Uncertainty Quantification of Central Canal Stenosis Deep Learning Classifier From Lumbar Sagittal T2-Weighted MRI.
Authors
Affiliations (4)
Affiliations (4)
- Department of Health Sciences and Technology ETH Zurich Zurich Switzerland.
- Swiss Institute of Bioinformatics (SIB) Lausanne Switzerland.
- Department of Teaching, Research and Development Schulthess Clinic Zurich Switzerland.

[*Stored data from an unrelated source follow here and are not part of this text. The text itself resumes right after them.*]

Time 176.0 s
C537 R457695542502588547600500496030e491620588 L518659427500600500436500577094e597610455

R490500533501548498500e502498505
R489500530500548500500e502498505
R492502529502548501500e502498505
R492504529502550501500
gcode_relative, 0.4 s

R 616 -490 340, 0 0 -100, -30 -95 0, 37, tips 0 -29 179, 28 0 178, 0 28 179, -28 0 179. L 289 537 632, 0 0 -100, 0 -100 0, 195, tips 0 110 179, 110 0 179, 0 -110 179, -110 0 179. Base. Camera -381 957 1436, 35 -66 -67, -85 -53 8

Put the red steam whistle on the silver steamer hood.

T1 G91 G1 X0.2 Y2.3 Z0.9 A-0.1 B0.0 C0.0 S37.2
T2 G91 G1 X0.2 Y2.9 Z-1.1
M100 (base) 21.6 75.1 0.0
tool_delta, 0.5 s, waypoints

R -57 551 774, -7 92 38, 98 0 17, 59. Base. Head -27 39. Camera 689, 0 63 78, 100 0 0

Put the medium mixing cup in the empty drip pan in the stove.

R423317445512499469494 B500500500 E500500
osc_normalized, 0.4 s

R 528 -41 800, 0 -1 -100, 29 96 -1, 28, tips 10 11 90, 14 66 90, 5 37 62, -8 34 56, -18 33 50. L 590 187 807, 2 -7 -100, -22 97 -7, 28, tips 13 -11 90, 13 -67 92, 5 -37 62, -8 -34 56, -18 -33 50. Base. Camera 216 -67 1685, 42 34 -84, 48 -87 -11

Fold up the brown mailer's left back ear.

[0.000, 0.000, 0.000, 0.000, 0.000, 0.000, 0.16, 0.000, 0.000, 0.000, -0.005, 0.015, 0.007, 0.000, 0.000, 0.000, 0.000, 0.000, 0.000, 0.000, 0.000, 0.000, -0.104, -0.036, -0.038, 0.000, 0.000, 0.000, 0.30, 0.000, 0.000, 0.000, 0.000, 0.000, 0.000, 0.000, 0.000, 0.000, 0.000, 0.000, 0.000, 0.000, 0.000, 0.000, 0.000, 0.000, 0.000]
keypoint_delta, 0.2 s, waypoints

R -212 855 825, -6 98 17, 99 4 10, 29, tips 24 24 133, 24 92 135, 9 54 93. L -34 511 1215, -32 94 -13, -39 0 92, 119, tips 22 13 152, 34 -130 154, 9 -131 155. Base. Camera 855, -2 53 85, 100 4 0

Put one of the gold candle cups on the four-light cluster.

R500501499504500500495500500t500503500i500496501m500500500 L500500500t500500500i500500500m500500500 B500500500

- Department of Neurology Schulthess Clinic Zurich Switzerland.
Abstract
Accurate assessment of the severity of central canal stenosis (CCS) on lumbar spine MRI is critical for clinical decision-making. We evaluated deep learning models for automated CCS grading on sagittal T2-weighted MRI, focusing on uncertainty quantification to improve clinical reliability. Using a retrospective cohort from the LumbarDISC dataset (1974 patients), we compared multiple deep learning architectures for three-level CCS classification (normal/mild, moderate, severe). To assess model confidence, Monte Carlo (MC) dropout and Test Time Augmentation (TTA) techniques were applied to quantify prediction uncertainty. The fine-tuned Spine Grading Network (SGN) achieved a balanced accuracy of 79.4% and a macro F1 score of 68.8%, with per-class accuracies of 71.3% for moderate and 78.5% for severe stenosis. MC dropout revealed an increase in uncertainty predominantly in moderate and severe cases, while TTA uncertainty was higher for mild stenosis. DL-based CCS grading demonstrates potential to assist radiologists by providing rapid, standardized evaluations. Incorporating uncertainty quantification offers a safeguard to flag ambiguous cases, thus supporting clinical trust and facilitating safer integration of AI tools into the interpretation of spine MRI.